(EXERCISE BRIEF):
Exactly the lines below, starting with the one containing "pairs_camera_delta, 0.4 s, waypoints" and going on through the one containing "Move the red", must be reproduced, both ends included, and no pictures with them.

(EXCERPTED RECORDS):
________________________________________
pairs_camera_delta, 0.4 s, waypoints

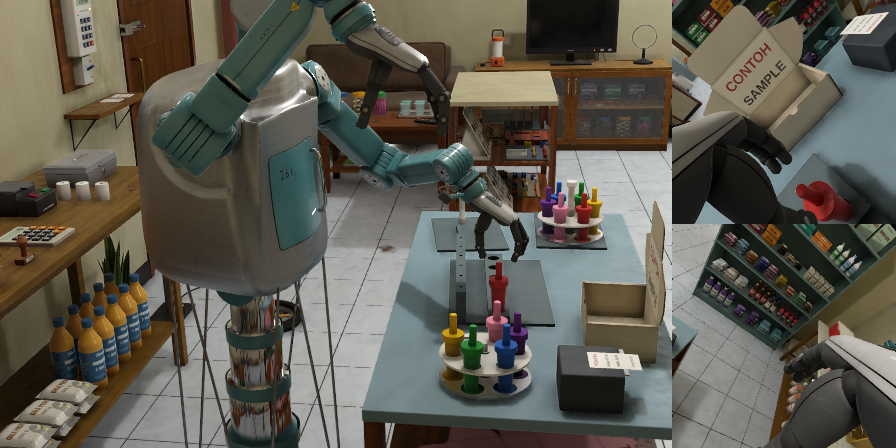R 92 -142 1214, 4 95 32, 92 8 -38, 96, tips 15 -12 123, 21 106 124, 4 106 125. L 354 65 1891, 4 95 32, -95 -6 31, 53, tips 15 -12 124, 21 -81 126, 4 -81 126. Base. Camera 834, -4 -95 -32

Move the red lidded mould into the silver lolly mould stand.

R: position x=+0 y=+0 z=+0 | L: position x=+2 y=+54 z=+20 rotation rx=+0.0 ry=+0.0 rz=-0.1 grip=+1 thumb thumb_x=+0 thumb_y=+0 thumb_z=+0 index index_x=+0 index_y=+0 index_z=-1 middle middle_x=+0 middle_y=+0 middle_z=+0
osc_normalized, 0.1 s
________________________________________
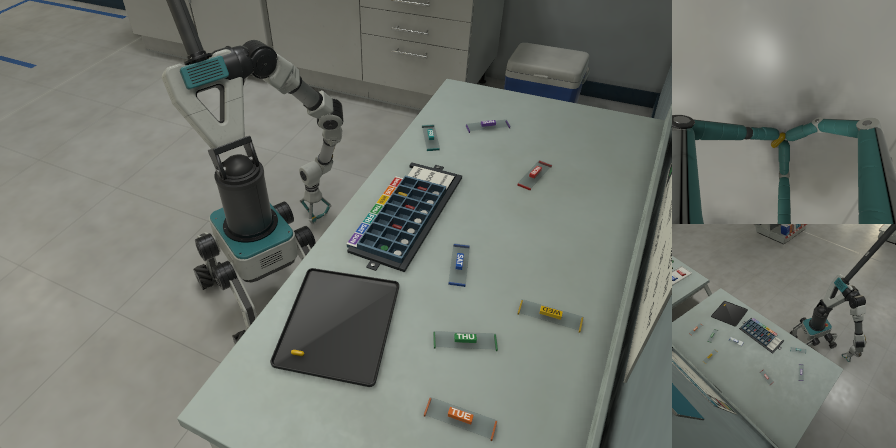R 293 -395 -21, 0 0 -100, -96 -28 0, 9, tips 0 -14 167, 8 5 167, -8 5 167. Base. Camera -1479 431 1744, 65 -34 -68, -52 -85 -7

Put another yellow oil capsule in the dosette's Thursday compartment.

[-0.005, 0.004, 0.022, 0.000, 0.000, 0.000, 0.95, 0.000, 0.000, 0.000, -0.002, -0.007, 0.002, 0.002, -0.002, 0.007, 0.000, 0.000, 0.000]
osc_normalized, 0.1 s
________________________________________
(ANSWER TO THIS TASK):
pairs_camera_delta, 0.4 s, waypoints

R 92 -142 1214, 4 95 32, 92 8 -38, 96, tips 15 -12 123, 21 106 124, 4 106 125. L 354 65 1891, 4 95 32, -95 -6 31, 53, tips 15 -12 124, 21 -81 126, 4 -81 126. Base. Camera 834, -4 -95 -32

Move the red lidded mould into the silver lolly mould stand.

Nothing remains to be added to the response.